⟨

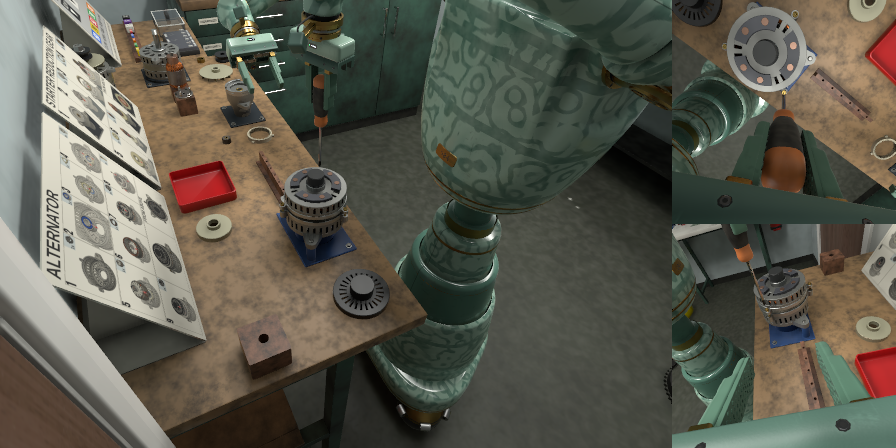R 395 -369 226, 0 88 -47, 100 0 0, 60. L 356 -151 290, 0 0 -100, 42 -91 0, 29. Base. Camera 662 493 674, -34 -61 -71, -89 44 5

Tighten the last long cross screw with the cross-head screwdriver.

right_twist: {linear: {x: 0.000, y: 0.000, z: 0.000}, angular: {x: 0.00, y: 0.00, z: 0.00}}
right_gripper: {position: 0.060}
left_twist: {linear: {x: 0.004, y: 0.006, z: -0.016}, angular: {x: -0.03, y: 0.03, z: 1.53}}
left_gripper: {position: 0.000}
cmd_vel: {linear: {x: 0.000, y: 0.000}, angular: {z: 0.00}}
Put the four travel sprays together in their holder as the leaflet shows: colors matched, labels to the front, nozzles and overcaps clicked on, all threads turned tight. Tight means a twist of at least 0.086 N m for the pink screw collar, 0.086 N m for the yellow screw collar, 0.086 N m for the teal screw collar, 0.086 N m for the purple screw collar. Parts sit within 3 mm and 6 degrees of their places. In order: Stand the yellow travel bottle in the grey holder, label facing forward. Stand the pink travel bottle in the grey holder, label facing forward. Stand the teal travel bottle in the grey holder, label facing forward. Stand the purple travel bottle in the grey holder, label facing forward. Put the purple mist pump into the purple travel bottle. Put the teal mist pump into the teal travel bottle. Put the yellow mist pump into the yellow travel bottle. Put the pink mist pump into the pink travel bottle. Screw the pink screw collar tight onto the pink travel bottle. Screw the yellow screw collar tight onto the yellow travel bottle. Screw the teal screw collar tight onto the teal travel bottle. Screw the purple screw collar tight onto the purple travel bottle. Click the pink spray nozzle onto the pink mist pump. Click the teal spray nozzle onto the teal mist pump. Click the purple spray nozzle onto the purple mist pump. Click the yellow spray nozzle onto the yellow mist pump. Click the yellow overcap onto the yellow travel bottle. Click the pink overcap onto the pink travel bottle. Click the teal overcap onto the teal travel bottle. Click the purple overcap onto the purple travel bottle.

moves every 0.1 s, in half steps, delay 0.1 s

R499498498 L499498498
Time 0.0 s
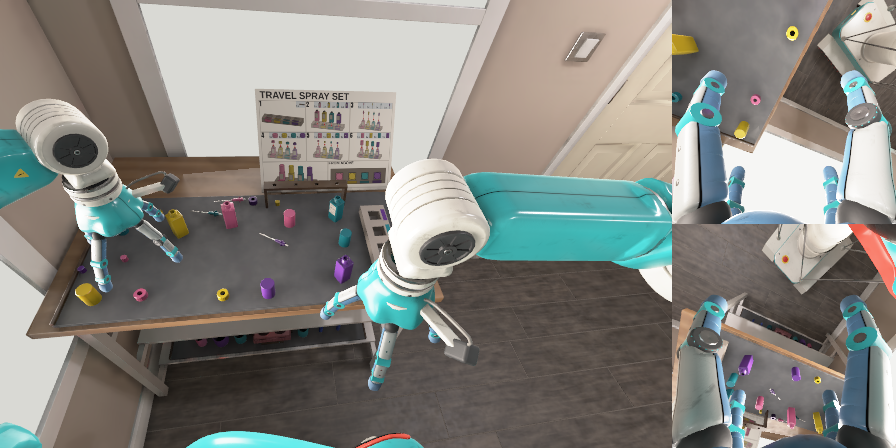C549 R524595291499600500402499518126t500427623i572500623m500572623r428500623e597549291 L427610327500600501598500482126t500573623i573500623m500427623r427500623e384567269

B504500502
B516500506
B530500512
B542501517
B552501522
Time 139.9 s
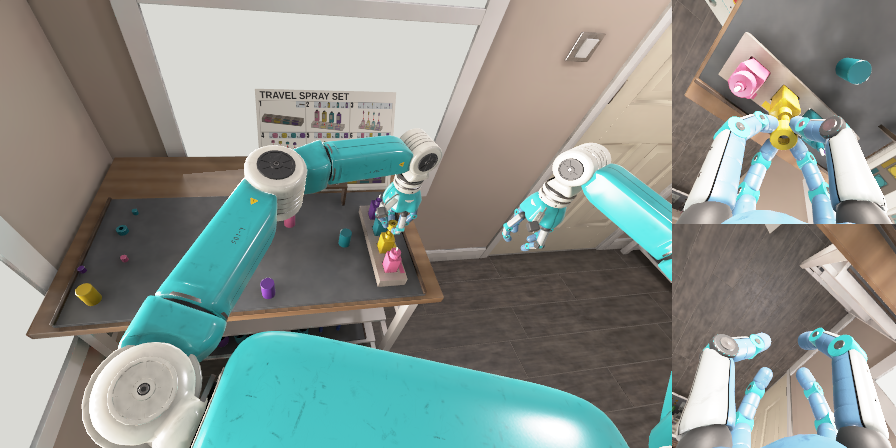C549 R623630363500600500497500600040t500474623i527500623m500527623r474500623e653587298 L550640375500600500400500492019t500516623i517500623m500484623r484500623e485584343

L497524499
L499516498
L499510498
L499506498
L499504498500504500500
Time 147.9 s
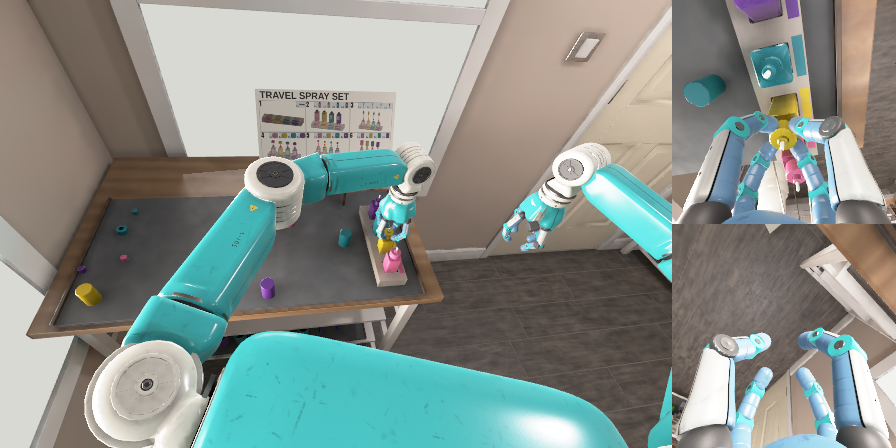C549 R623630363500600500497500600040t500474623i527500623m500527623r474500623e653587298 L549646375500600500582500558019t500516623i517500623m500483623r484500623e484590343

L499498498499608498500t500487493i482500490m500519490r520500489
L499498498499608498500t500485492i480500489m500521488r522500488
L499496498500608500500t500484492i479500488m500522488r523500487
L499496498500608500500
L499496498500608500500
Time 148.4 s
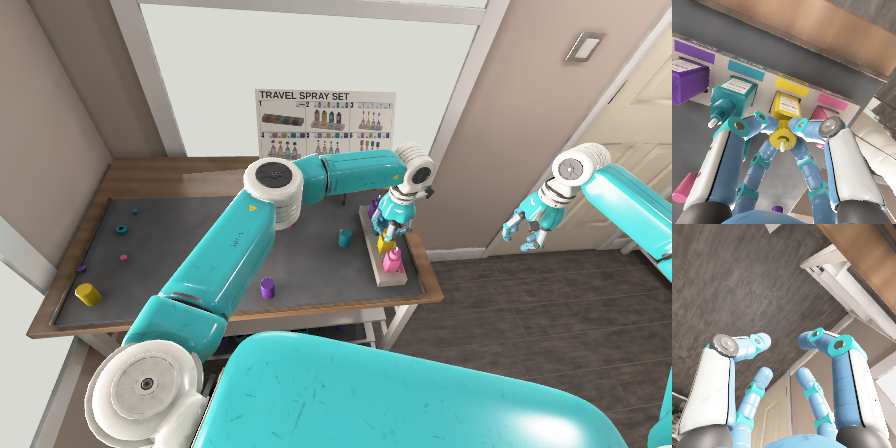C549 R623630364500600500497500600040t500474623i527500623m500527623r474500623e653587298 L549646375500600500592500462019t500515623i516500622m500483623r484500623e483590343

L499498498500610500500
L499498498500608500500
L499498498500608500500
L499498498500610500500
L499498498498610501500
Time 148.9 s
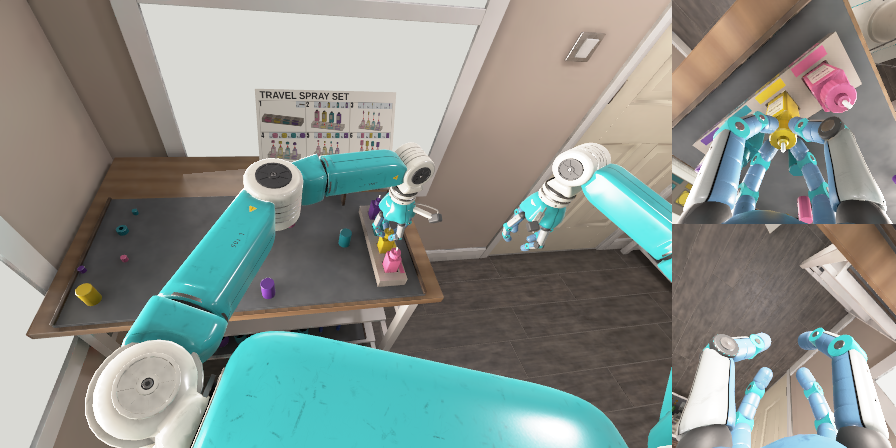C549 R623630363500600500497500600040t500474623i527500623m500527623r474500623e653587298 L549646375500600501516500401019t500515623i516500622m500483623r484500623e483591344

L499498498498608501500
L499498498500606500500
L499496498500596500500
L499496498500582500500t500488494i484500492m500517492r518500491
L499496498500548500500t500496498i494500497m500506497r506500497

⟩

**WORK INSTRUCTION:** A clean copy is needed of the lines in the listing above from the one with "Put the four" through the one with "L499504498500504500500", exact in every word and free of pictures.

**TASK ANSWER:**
Put the four travel sprays together in their holder as the leaflet shows: colors matched, labels to the front, nozzles and overcaps clicked on, all threads turned tight. Tight means a twist of at least 0.086 N m for the pink screw collar, 0.086 N m for the yellow screw collar, 0.086 N m for the teal screw collar, 0.086 N m for the purple screw collar. Parts sit within 3 mm and 6 degrees of their places. In order: Stand the yellow travel bottle in the grey holder, label facing forward. Stand the pink travel bottle in the grey holder, label facing forward. Stand the teal travel bottle in the grey holder, label facing forward. Stand the purple travel bottle in the grey holder, label facing forward. Put the purple mist pump into the purple travel bottle. Put the teal mist pump into the teal travel bottle. Put the yellow mist pump into the yellow travel bottle. Put the pink mist pump into the pink travel bottle. Screw the pink screw collar tight onto the pink travel bottle. Screw the yellow screw collar tight onto the yellow travel bottle. Screw the teal screw collar tight onto the teal travel bottle. Screw the purple screw collar tight onto the purple travel bottle. Click the pink spray nozzle onto the pink mist pump. Click the teal spray nozzle onto the teal mist pump. Click the purple spray nozzle onto the purple mist pump. Click the yellow spray nozzle onto the yellow mist pump. Click the yellow overcap onto the yellow travel bottle. Click the pink overcap onto the pink travel bottle. Click the teal overcap onto the teal travel bottle. Click the purple overcap onto the purple travel bottle.

moves every 0.1 s, in half steps, delay 0.1 s

R499498498 L499498498
Time 0.0 s
C549 R524595291499600500402499518126t500427623i572500623m500572623r428500623e597549291 L427610327500600501598500482126t500573623i573500623m500427623r427500623e384567269

B504500502
B516500506
B530500512
B542501517
B552501522
Time 139.9 s
C549 R623630363500600500497500600040t500474623i527500623m500527623r474500623e653587298 L550640375500600500400500492019t500516623i517500623m500484623r484500623e485584343

L497524499
L499516498
L499510498
L499506498
L499504498500504500500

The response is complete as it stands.